Most of what’s below probably originated with them. :p

My Top 15 Professional Writing Resources

Below, you’ll find a list of the various aspects of product production I engage in on a regular basis. You’ll find a handful of affiliate links because it is my policy to share affiliate links only for products or services I use and love myself—and these are those products!

1. Writing Software and Tools

My writing process itself doesn’t rely on anything too gimmicky or fancy. For outlining, I use plain ol’ (recycled) notebooks.

Wayfarer 165 Weiland

Wayfarer (Amazon affiliate link)

For drafting, I use the writer-specific word-processing software Scrivener. For years, I used and loved the free program yWriter. But since diving into Scrivener when writing my gaslamp fantasy Wayfarer, I’ve never looked back. It’s an incredible program that offers an amazing capacity for organizing notes, scenes, chapters, and more. I’ve talked about my process for outlining, writing, and editing with Scrivener in these posts:

I also offer a free Scrivener template, which approximates the one I’ve created for myself, as well as incorporating information from my approach to outlining, story structure, and character arcs.

You can also access my full outlining process via my Outlining Your Novel Workbook software, which is a digital version of my brainstorming guide by the same name.

Outlining Your Novel Workbook software logo 228 250

2. Editors

I have hired various editors over the years, none of whom are currently taking new clients. These days, I don’t hire an editor, mostly because my beta readers are so awesome. One of those beta readers, Linda Yezak, is a professional editor in her own right. You can read about her services here.

You can also find a group-curated list of editors here (be sure to check the comments, as they contain many further suggestions).

3. Proofreader

My absolute top recommendation for proofreading—aka, typo-hunting—is to find software that will read your manuscript aloud while you read along. The old Kindle Keyboard will read aloud, as will Adobe Reader. I estimate I’m able to catch 95% of typos in my books using this method.

If you’re wanting to also hire a professional, check out this list of editors and proofreaders.

4. Paperback Formatting

Structuring Your Novel IPPY Award 165

Structuring Your Novel (Amazon affiliate link)

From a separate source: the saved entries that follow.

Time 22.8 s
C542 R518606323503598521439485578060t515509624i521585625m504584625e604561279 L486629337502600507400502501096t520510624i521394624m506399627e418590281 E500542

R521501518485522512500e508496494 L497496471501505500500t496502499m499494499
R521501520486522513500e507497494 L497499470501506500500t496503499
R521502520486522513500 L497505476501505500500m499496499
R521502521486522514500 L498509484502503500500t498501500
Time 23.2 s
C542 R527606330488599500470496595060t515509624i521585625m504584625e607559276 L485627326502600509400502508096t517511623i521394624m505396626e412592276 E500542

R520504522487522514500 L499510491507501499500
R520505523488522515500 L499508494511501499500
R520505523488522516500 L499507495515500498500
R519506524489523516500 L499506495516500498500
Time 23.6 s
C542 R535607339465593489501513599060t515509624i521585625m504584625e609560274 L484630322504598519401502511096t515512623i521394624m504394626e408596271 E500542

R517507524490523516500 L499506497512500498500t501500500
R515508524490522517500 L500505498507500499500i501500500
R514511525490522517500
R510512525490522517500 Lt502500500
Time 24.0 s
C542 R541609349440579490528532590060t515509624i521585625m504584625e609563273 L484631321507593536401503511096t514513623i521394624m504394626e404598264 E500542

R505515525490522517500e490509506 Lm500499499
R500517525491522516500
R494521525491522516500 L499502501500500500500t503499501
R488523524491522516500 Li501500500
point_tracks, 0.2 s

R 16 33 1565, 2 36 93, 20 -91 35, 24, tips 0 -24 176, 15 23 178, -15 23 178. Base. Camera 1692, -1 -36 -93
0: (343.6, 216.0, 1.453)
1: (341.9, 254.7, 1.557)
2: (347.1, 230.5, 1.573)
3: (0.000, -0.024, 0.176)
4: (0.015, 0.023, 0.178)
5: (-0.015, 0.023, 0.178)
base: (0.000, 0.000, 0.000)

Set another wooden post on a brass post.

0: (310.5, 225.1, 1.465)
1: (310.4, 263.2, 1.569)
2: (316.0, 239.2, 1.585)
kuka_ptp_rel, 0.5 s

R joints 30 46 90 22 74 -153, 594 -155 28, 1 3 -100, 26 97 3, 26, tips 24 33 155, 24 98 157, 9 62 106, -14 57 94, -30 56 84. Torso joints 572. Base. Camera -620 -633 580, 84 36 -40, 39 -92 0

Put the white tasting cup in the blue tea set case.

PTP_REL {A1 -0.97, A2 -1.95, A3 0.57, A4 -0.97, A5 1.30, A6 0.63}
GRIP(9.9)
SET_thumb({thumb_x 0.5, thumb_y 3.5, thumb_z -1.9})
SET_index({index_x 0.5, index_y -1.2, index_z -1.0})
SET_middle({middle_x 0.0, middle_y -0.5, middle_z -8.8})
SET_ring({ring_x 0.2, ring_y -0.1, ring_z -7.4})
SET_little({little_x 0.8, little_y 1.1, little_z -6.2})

Through the years, I’ve personally formatted most of my books, using the typesetting software InDesign. At one point when I was experiencing severe repetitive stress injuries in my wrists, I used the paperback formatting service from Damonza (more on them below in the cover design section) for the publication of Structuring Your Novel.

These days, I’m back to formatting most of my books myself. I understand and enjoy typesetting, and I like the extra degree of control it gives me over the product’s appearance. Plus, it’s cheaper on the whole.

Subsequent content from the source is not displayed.